Roger Ryan wrote: Sun Sep 07, 2025 4:02 pm Given how much of this thread is about how effective Kurosawa was at depicting those on the margins, I’d be interested in hearing how posters here feel about Lee avoiding these depictions altogether in his version.
While I don't think he avoids them altogether, Lee has no interest in presenting any part of his city as a nightmare. (This is, as has been noted, a great NYC film, and its crowds are communities -- often ones joined around music, be it a simple sports chant or a colorful salsa explosion.) For one thing, no need to be complicit in the false and racist conservative news push about unsafe cities. For another -- not that Lee's ever afraid to repeat himself(*) -- he did this already, and I wonder if he had High and Low in his head when he made the "Living for the City" sequence in Jungle Fever.
(*)
The thing I wish hardest about H2L is that Lee left well enough alone by reworking the end of High and Low into that tense studio scene.
As Brian said here...
Brian C wrote: Tue Sep 02, 2025 5:17 am while Kurosawa digs into the underworld for a close look, Lee's vision of community is much deeper and more holistic. For example, one scene that really stood out to me that doesn't have an analogue in the Kurosawa was when the Denzel character visited Yung Felon's wife, and I think it's key to Lee's vision. In the Kurosawa, Mifune's character was a rich guy with a decision to make, but the ramifications never really extend outward past his and the chauffeur's families. But here, we get this heartbreaking scene where we see how personal David's situation actually is - he's not just a rich guy who lives in a prominent house on a hill, he's a guy who people know and look up to and invest their own dreams in, and so also a potential source of disappointment to them.

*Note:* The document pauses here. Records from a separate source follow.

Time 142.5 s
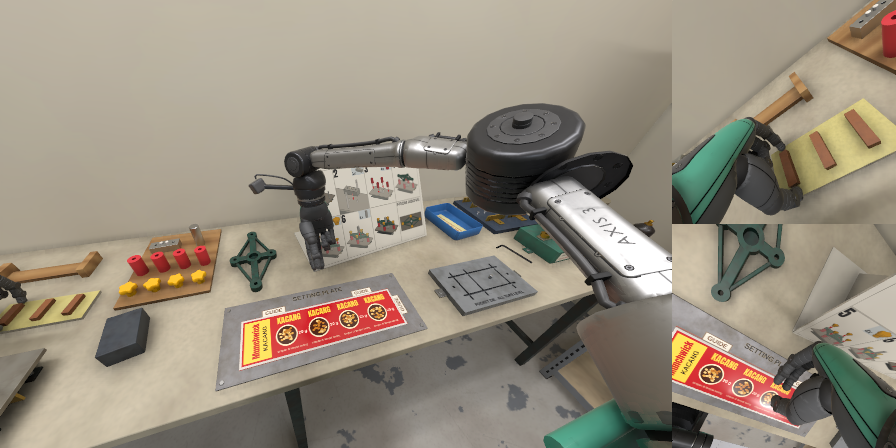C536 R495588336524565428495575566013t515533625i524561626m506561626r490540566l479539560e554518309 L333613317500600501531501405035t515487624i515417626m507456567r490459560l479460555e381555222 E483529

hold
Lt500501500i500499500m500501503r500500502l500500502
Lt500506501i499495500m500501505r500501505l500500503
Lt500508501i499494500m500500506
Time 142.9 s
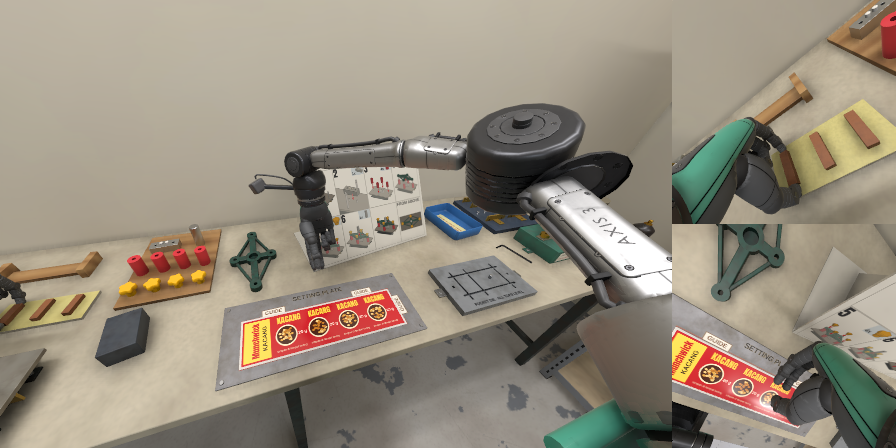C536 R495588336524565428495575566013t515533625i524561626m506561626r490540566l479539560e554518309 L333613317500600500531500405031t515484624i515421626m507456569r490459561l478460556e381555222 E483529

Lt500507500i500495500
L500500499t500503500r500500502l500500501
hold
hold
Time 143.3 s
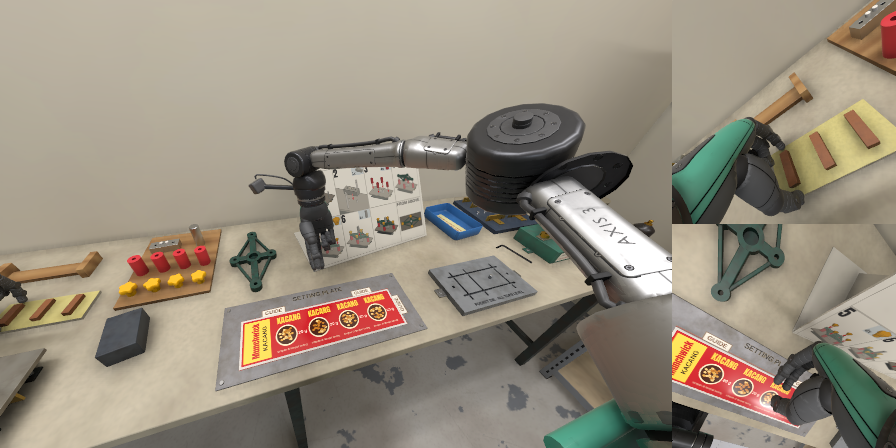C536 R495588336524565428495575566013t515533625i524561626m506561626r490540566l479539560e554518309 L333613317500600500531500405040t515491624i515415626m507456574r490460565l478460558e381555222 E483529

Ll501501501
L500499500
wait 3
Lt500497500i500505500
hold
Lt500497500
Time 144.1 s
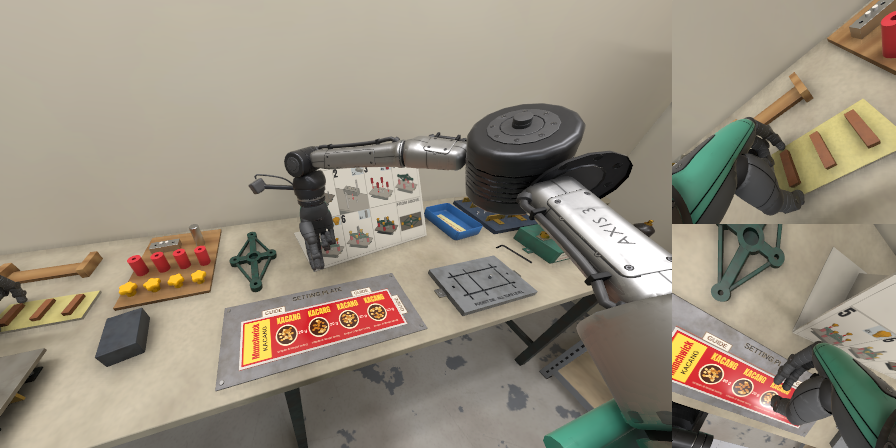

...there's far more direct connection between Washington's character and Yung Felon than there was between Mifune's and the medical student. For better and worse, perhaps. But Lee emphasizes an integral element of the story that gets lost in the Kurosawa -- fatherhood -- by making the chauffeur's son a godson, having Washington/Yung Felon comment on father figures and illegitimate children, through the name of Yung Felon's child.

I also think that, despite this...
pistolwink wrote: Thu Sep 11, 2025 8:03 pm It occurs to me that this movie doesn't seem to acknowledge that the record industry is a shell of what it once was.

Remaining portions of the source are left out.